Sementara itu, berkaitan dengan miras, Kapolres Belu, AKBP Yosep Krisbiyanto mengatakan,selain meminimalisir peredaran miras, operasi pekat ini dilaksanakan sebagai langkah cipta kondisi untuk mencegah kriminalitas yang muncul saat perayaan Natal dan tutup tahun 2022.

Kaitan itu, dirinya pun telah mengintruksikan seluruh jajaran untuk terus meningkatkan pengawasan terhadap peredaran barang haram tersebut, baik melalui operasi pekat maupun kegiaran rutin yang ditingkatkan (KRDY) yang selama ini telah rutin dijalankan oleh jajarannya.

“Hampir setiap tindak pidana atau laka lantas terjadi, pemicunya adalah Miras.
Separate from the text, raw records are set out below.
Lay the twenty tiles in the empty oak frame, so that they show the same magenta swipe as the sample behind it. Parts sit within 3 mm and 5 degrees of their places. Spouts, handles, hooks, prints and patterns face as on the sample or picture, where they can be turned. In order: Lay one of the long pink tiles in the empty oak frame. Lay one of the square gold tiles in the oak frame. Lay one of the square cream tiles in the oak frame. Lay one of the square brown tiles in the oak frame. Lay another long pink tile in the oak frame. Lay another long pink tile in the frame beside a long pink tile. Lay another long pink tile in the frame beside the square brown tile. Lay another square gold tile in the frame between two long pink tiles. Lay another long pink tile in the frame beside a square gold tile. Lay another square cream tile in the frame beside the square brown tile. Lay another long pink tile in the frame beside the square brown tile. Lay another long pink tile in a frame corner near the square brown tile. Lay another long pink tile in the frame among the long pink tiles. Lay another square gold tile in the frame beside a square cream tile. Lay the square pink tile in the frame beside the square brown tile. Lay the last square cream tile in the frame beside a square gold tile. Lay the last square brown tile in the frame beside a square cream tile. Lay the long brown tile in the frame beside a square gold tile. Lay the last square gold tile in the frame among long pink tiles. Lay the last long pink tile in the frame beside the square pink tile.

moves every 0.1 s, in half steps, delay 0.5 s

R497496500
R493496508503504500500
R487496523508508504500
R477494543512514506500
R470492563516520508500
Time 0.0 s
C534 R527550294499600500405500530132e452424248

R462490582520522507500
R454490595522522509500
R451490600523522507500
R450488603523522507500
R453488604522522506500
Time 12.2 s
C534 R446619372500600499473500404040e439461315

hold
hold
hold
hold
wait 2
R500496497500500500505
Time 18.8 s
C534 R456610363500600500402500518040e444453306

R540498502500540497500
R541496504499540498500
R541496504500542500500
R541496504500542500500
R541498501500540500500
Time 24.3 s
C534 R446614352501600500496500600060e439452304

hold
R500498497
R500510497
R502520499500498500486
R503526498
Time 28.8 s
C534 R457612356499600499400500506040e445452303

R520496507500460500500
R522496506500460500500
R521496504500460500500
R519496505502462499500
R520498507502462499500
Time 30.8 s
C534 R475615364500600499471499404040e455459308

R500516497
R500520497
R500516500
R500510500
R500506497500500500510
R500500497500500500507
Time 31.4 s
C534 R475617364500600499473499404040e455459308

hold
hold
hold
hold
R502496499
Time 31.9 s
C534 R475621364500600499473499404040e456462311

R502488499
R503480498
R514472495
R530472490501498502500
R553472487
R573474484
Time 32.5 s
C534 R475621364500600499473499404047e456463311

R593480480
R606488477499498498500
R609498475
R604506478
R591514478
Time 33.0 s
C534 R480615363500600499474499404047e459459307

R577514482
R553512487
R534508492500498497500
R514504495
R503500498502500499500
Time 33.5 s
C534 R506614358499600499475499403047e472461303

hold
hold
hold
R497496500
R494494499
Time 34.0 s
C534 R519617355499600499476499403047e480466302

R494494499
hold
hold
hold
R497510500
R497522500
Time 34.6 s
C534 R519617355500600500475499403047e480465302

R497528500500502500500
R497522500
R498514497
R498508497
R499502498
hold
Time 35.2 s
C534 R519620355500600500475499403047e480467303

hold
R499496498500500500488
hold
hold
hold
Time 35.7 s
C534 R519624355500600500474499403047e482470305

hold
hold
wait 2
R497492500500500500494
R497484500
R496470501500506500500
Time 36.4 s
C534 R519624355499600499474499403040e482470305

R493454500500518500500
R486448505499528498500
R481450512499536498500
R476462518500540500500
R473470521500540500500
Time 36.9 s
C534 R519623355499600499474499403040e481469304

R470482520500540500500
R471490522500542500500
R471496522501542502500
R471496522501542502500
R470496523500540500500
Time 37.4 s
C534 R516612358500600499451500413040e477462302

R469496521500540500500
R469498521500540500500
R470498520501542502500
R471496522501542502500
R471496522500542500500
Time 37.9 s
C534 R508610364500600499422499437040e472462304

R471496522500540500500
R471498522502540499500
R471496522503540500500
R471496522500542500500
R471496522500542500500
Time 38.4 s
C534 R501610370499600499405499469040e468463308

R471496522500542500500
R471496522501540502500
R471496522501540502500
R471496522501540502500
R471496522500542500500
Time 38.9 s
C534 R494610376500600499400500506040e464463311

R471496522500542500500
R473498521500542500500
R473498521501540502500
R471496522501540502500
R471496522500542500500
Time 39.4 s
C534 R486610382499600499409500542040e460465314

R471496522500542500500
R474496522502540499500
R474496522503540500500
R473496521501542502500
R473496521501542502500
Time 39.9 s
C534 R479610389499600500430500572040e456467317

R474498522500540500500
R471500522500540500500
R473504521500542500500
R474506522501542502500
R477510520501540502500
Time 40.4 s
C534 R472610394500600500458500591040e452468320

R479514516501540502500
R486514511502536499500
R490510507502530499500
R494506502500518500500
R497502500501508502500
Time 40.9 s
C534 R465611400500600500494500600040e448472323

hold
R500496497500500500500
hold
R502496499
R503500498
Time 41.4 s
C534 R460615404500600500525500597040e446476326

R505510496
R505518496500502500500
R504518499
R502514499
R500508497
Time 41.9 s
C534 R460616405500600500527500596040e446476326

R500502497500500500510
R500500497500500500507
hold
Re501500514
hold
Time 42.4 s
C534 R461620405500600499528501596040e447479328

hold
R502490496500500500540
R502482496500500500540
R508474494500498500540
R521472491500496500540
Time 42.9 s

Sehingga berulang kali saya menekankan anggota untuk mengambil tindakan tegas bilamana masyarakat masih memproduksi dan menjual miras khususnya miras tradisional,” tegas Kapolres Belu.

Lanjut Yosep, upaya-upaya yang telah kita lakukan telah membuahkan hasil contohnya seperti sekarang ini, dan harapan kami, semoga dapat membuat efek jera bagi para penjual minuman keras.

Dihimbau kepada para pedagang miras secara ilegal yang masih melakukan aktivitasnya untuk segera berhenti sebelum dilakukan penangkapan. Sebab hal tersebut juga merupakan tindak lanjut dari laporan masyarakat yang sudah merasa resah dengan aktifitas mereka.

“Hentikan penjualan miras secara ilegal, hal tersebut tentunya melanggar aturan hukum, selain itu dengan meniadakan penjualan miras secara ilegal kita juga secara tidak langsung sudah meminimalisir terjadinya lakalantas maupun tindak pidana yang nantinya malah menjadi gangguan Kamtibmas,” kata Yosep.